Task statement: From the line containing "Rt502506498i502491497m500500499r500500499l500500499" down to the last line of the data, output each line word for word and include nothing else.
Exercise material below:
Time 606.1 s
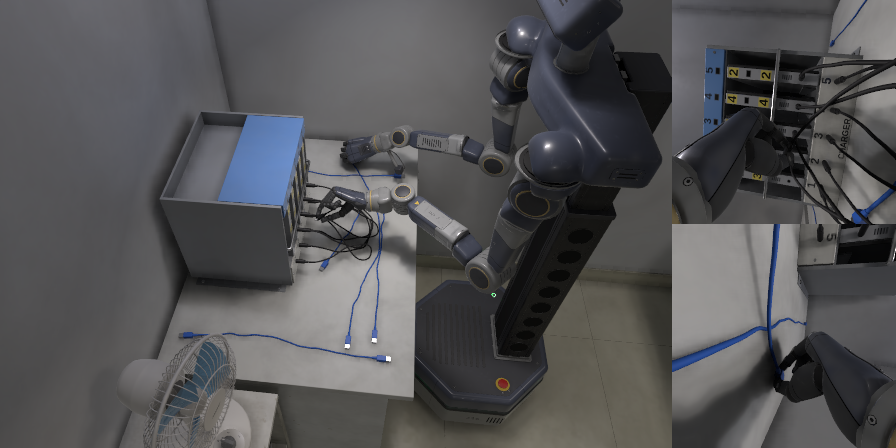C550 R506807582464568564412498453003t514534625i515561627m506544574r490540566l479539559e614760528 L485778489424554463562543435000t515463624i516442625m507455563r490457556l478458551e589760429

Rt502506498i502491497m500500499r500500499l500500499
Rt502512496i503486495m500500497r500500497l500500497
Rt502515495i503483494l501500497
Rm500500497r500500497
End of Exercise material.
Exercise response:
Rt502506498i502491497m500500499r500500499l500500499
Rt502512496i503486495m500500497r500500497l500500497
Rt502515495i503483494l501500497
Rm500500497r500500497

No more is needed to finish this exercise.